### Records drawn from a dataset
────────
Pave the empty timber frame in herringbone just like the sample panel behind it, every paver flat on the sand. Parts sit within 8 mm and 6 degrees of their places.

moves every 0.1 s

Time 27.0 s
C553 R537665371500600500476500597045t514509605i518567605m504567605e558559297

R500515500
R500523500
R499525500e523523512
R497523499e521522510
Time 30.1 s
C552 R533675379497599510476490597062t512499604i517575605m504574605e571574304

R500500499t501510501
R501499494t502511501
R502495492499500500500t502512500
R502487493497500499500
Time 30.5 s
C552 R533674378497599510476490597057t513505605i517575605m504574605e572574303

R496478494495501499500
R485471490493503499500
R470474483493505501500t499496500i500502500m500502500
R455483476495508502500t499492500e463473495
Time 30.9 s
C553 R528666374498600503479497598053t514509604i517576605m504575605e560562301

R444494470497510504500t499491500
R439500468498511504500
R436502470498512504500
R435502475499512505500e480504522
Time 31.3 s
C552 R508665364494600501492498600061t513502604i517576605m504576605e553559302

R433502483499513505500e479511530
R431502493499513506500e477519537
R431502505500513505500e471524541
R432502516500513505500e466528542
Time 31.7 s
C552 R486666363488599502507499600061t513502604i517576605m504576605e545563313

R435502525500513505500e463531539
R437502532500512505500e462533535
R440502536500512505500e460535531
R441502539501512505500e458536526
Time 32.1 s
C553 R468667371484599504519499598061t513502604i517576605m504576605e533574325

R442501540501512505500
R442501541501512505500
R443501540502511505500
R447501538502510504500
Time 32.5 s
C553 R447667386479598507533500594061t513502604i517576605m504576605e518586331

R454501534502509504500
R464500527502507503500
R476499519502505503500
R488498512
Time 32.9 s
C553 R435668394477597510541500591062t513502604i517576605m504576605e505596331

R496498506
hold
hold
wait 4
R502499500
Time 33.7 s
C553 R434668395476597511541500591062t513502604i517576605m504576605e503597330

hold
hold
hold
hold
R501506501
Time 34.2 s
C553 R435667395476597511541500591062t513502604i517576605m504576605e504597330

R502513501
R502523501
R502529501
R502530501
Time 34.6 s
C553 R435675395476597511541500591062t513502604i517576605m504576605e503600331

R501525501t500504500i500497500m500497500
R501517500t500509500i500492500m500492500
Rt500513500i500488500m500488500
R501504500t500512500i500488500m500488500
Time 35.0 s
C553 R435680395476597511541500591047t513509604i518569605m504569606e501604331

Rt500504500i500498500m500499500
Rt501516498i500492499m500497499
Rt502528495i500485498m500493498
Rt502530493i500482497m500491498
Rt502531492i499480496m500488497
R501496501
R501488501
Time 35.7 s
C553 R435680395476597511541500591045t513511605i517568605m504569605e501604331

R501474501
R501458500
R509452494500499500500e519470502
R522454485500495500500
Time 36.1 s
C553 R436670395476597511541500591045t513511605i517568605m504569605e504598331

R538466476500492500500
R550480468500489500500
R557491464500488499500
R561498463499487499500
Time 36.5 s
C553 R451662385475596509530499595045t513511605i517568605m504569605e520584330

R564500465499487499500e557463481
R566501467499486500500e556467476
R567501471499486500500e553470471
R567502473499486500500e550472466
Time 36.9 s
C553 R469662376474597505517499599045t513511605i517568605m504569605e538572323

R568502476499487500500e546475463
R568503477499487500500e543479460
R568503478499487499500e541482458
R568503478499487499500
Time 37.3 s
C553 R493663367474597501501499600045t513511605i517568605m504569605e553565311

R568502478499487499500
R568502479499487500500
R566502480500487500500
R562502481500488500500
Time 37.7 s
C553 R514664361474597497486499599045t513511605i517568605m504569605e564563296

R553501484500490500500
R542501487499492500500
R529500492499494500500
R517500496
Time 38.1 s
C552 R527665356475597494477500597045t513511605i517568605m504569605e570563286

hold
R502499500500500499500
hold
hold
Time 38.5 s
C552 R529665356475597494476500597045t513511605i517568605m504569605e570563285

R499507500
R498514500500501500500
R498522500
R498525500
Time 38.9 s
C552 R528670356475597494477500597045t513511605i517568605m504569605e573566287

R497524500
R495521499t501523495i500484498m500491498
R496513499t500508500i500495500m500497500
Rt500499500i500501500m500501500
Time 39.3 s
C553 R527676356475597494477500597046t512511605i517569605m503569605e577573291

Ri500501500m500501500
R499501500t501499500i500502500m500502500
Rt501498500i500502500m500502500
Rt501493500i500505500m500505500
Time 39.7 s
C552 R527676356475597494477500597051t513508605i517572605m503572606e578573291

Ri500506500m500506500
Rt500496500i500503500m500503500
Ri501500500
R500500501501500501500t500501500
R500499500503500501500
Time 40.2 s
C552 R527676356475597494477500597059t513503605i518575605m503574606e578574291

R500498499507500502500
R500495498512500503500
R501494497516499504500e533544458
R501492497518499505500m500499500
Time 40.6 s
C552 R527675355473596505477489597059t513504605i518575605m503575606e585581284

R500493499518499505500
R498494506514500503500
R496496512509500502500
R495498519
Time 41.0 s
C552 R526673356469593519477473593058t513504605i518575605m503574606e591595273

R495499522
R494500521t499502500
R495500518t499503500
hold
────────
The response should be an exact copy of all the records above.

Pave the empty timber frame in herringbone just like the sample panel behind it, every paver flat on the sand. Parts sit within 8 mm and 6 degrees of their places.

moves every 0.1 s

Time 27.0 s
C553 R537665371500600500476500597045t514509605i518567605m504567605e558559297

R500515500
R500523500
R499525500e523523512
R497523499e521522510
Time 30.1 s
C552 R533675379497599510476490597062t512499604i517575605m504574605e571574304

R500500499t501510501
R501499494t502511501
R502495492499500500500t502512500
R502487493497500499500
Time 30.5 s
C552 R533674378497599510476490597057t513505605i517575605m504574605e572574303

R496478494495501499500
R485471490493503499500
R470474483493505501500t499496500i500502500m500502500
R455483476495508502500t499492500e463473495
Time 30.9 s
C553 R528666374498600503479497598053t514509604i517576605m504575605e560562301

R444494470497510504500t499491500
R439500468498511504500
R436502470498512504500
R435502475499512505500e480504522
Time 31.3 s
C552 R508665364494600501492498600061t513502604i517576605m504576605e553559302

R433502483499513505500e479511530
R431502493499513506500e477519537
R431502505500513505500e471524541
R432502516500513505500e466528542
Time 31.7 s
C552 R486666363488599502507499600061t513502604i517576605m504576605e545563313

R435502525500513505500e463531539
R437502532500512505500e462533535
R440502536500512505500e460535531
R441502539501512505500e458536526
Time 32.1 s
C553 R468667371484599504519499598061t513502604i517576605m504576605e533574325

R442501540501512505500
R442501541501512505500
R443501540502511505500
R447501538502510504500
Time 32.5 s
C553 R447667386479598507533500594061t513502604i517576605m504576605e518586331

R454501534502509504500
R464500527502507503500
R476499519502505503500
R488498512
Time 32.9 s
C553 R435668394477597510541500591062t513502604i517576605m504576605e505596331

R496498506
hold
hold
wait 4
R502499500
Time 33.7 s
C553 R434668395476597511541500591062t513502604i517576605m504576605e503597330

hold
hold
hold
hold
R501506501
Time 34.2 s
C553 R435667395476597511541500591062t513502604i517576605m504576605e504597330

R502513501
R502523501
R502529501
R502530501
Time 34.6 s
C553 R435675395476597511541500591062t513502604i517576605m504576605e503600331

R501525501t500504500i500497500m500497500
R501517500t500509500i500492500m500492500
Rt500513500i500488500m500488500
R501504500t500512500i500488500m500488500
Time 35.0 s
C553 R435680395476597511541500591047t513509604i518569605m504569606e501604331

Rt500504500i500498500m500499500
Rt501516498i500492499m500497499
Rt502528495i500485498m500493498
Rt502530493i500482497m500491498
Rt502531492i499480496m500488497
R501496501
R501488501
Time 35.7 s
C553 R435680395476597511541500591045t513511605i517568605m504569605e501604331

R501474501
R501458500
R509452494500499500500e519470502
R522454485500495500500
Time 36.1 s
C553 R436670395476597511541500591045t513511605i517568605m504569605e504598331

R538466476500492500500
R550480468500489500500
R557491464500488499500
R561498463499487499500
Time 36.5 s
C553 R451662385475596509530499595045t513511605i517568605m504569605e520584330

R564500465499487499500e557463481
R566501467499486500500e556467476
R567501471499486500500e553470471
R567502473499486500500e550472466
Time 36.9 s
C553 R469662376474597505517499599045t513511605i517568605m504569605e538572323

R568502476499487500500e546475463
R568503477499487500500e543479460
R568503478499487499500e541482458
R568503478499487499500
Time 37.3 s
C553 R493663367474597501501499600045t513511605i517568605m504569605e553565311

R568502478499487499500
R568502479499487500500
R566502480500487500500
R562502481500488500500
Time 37.7 s
C553 R514664361474597497486499599045t513511605i517568605m504569605e564563296

R553501484500490500500
R542501487499492500500
R529500492499494500500
R517500496
Time 38.1 s
C552 R527665356475597494477500597045t513511605i517568605m504569605e570563286

hold
R502499500500500499500
hold
hold
Time 38.5 s
C552 R529665356475597494476500597045t513511605i517568605m504569605e570563285

R499507500
R498514500500501500500
R498522500
R498525500
Time 38.9 s
C552 R528670356475597494477500597045t513511605i517568605m504569605e573566287

R497524500
R495521499t501523495i500484498m500491498
R496513499t500508500i500495500m500497500
Rt500499500i500501500m500501500
Time 39.3 s
C553 R527676356475597494477500597046t512511605i517569605m503569605e577573291

Ri500501500m500501500
R499501500t501499500i500502500m500502500
Rt501498500i500502500m500502500
Rt501493500i500505500m500505500
Time 39.7 s
C552 R527676356475597494477500597051t513508605i517572605m503572606e578573291

Ri500506500m500506500
Rt500496500i500503500m500503500
Ri501500500
R500500501501500501500t500501500
R500499500503500501500
Time 40.2 s
C552 R527676356475597494477500597059t513503605i518575605m503574606e578574291

R500498499507500502500
R500495498512500503500
R501494497516499504500e533544458
R501492497518499505500m500499500
Time 40.6 s
C552 R527675355473596505477489597059t513504605i518575605m503575606e585581284

R500493499518499505500
R498494506514500503500
R496496512509500502500
R495498519
Time 41.0 s
C552 R526673356469593519477473593058t513504605i518575605m503574606e591595273

R495499522
R494500521t499502500
R495500518t499503500
hold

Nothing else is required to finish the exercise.